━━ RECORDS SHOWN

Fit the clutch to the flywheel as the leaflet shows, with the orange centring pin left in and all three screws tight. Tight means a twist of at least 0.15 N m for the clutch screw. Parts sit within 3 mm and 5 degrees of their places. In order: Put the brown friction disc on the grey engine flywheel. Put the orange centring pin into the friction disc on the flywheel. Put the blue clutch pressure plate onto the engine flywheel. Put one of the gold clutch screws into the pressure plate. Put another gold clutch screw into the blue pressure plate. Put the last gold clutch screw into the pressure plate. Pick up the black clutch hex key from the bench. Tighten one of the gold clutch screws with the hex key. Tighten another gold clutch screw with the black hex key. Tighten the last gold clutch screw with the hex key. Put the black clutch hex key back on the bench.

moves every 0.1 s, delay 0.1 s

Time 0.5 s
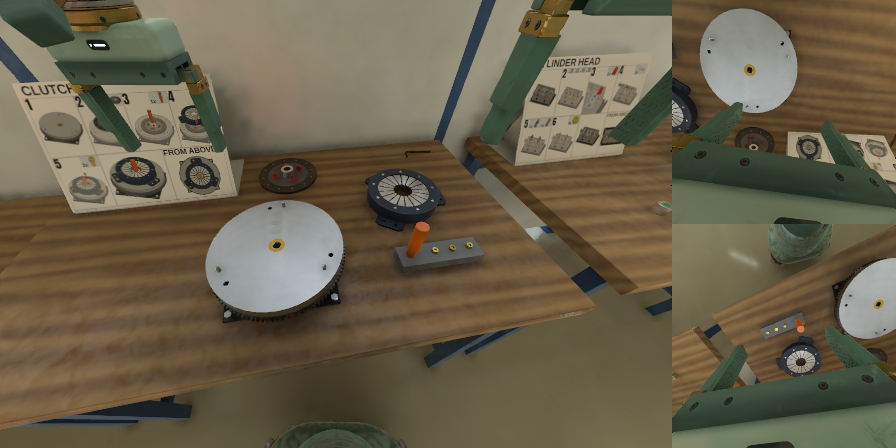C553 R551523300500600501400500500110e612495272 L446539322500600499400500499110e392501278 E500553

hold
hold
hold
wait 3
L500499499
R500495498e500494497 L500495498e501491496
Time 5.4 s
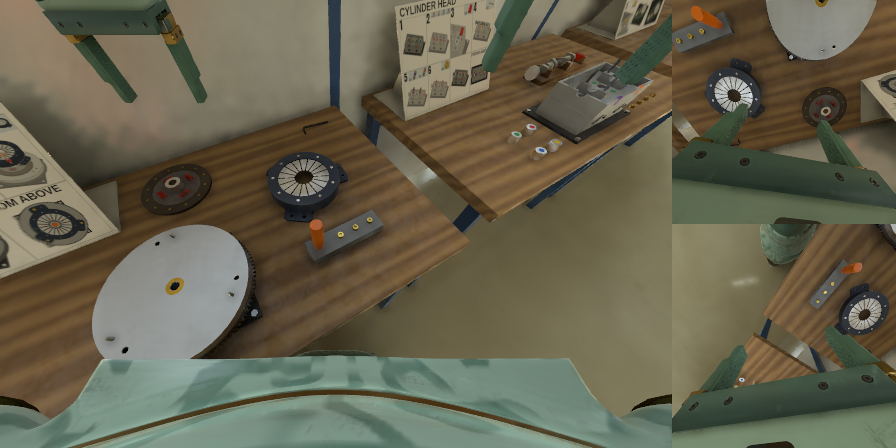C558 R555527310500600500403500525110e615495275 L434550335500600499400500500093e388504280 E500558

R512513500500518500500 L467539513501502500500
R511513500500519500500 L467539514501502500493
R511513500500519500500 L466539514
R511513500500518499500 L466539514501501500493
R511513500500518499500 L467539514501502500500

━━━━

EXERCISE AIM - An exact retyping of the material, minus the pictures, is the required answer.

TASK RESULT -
Fit the clutch to the flywheel as the leaflet shows, with the orange centring pin left in and all three screws tight. Tight means a twist of at least 0.15 N m for the clutch screw. Parts sit within 3 mm and 5 degrees of their places. In order: Put the brown friction disc on the grey engine flywheel. Put the orange centring pin into the friction disc on the flywheel. Put the blue clutch pressure plate onto the engine flywheel. Put one of the gold clutch screws into the pressure plate. Put another gold clutch screw into the blue pressure plate. Put the last gold clutch screw into the pressure plate. Pick up the black clutch hex key from the bench. Tighten one of the gold clutch screws with the hex key. Tighten another gold clutch screw with the black hex key. Tighten the last gold clutch screw with the hex key. Put the black clutch hex key back on the bench.

moves every 0.1 s, delay 0.1 s

Time 0.5 s
C553 R551523300500600501400500500110e612495272 L446539322500600499400500499110e392501278 E500553

hold
hold
hold
wait 3
L500499499
R500495498e500494497 L500495498e501491496
Time 5.4 s
C558 R555527310500600500403500525110e615495275 L434550335500600499400500500093e388504280 E500558

R512513500500518500500 L467539513501502500500
R511513500500519500500 L467539514501502500493
R511513500500519500500 L466539514
R511513500500518499500 L466539514501501500493
R511513500500518499500 L467539514501502500500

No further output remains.